Misdiagnosis is common because, while overall pulmonary fibrosis is not rare, each individual type of pulmonary fibrosis is uncommon and the evaluation of patients with these diseases is complex and requires a multidisciplinary approach. Terminology has been standardized but difficulties still exist in their application. Even experts may disagree with the classification of some cases. On spirometry, as a restrictive lung disease, both the FEV1 (forced expiratory volume in 1 second) and FVC (forced vital capacity) are reduced so the FEV1/FVC ratio is normal or even increased in contrast to obstructive lung disease where this ratio is reduced. The values for residual volume and total lung capacity are generally decreased in restrictive lung disease.
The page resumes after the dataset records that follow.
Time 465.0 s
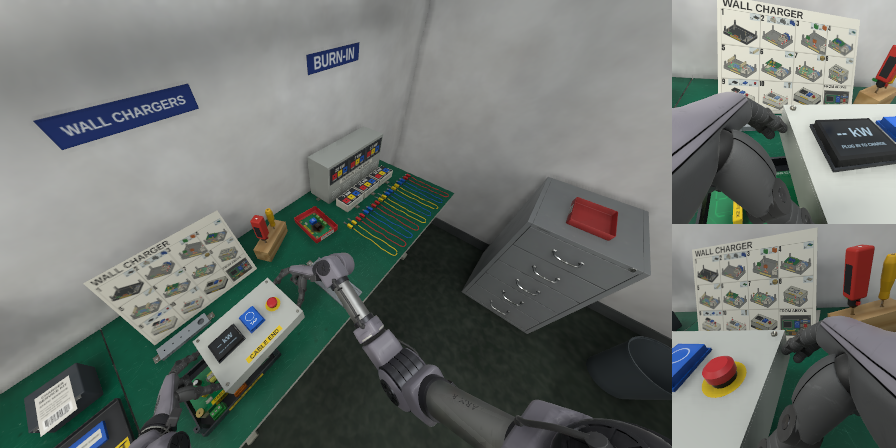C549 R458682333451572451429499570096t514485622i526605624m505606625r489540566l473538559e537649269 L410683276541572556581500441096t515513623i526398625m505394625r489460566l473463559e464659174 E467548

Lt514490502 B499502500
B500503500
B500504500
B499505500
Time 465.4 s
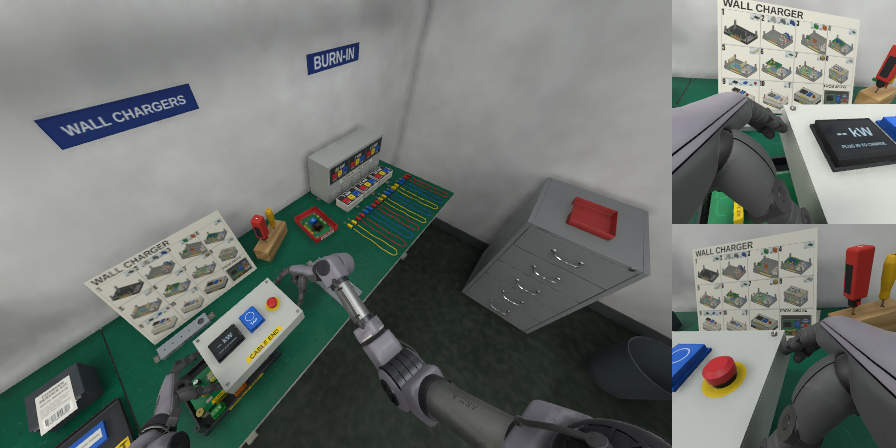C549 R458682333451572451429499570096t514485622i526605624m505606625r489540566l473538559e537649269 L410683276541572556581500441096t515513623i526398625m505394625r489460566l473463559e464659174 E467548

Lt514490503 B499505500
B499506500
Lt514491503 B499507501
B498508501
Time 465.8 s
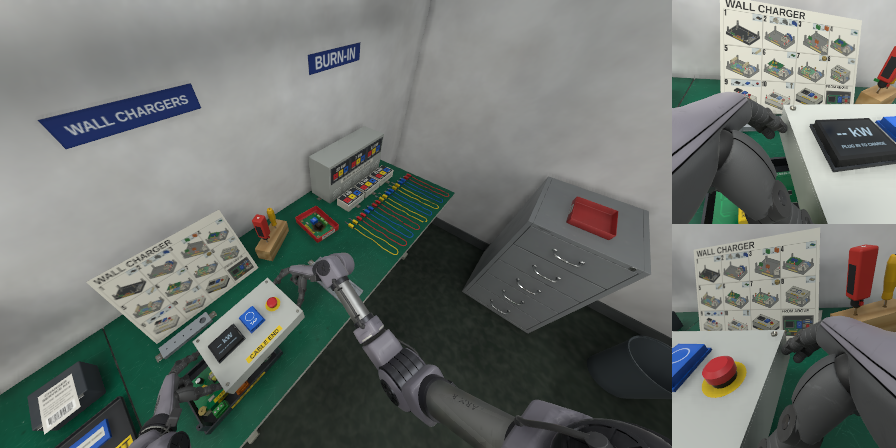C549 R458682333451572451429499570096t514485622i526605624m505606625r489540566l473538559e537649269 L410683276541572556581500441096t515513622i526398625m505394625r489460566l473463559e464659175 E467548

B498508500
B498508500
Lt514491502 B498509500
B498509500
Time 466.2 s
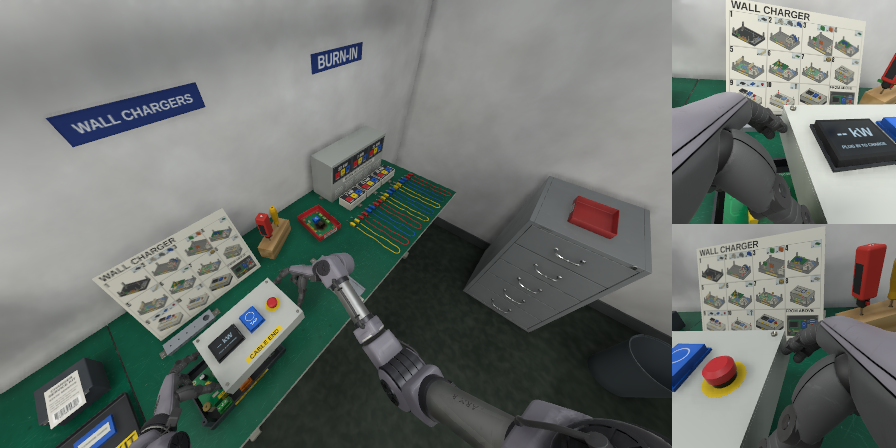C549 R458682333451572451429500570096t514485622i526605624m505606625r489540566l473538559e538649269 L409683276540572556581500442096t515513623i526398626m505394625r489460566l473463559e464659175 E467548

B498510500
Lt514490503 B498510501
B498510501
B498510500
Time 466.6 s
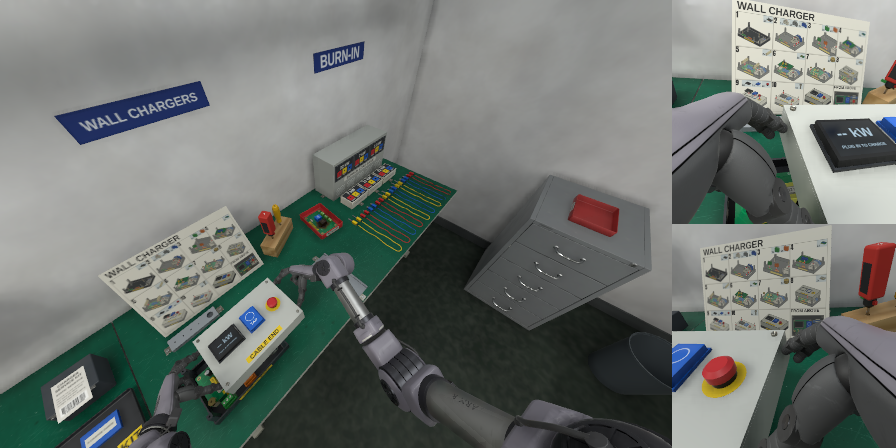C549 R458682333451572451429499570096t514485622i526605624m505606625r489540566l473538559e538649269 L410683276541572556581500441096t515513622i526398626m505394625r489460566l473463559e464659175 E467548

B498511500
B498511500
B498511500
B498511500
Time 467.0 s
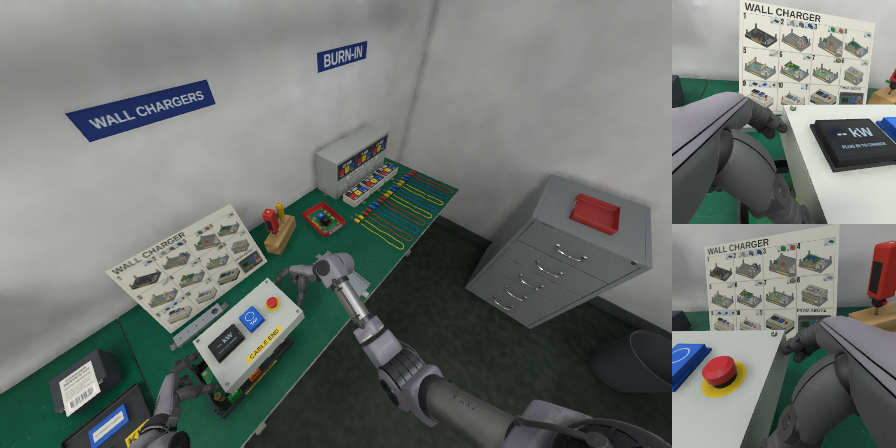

Asbestosis, Mesothelioma, Pulmonary Fibrosis and Idiopathic Pulmonary Fibrosis: Asbestosis is also known as Mesothelioma or Pulmonary Fibrosis. These diseases and their similarities are often subject to many clinical trials and studies to differentiate them from each other with some medical professionals disagreeing on their differences. Asbestosis generally progresses slowly, whereas malignant mesothelioma has an extremely poor prognosis. The treatment of patients with asbestos exposure and lung cancer is identical to that of any patient with lung cancer. Because exposure to cigarette smoke increases the risk of developing lung cancer in patients with a history of asbestos exposure, smoking cessation is essential. In many respects, asbestosis is clinically similar to idiopathic pulmonary fibrosis, but asbestosis usually progresses slowly, whereas idiopathic pulmonary fibrosis has a rapidly progressive course. No current treatment effectively alters the natural course of asbestosis.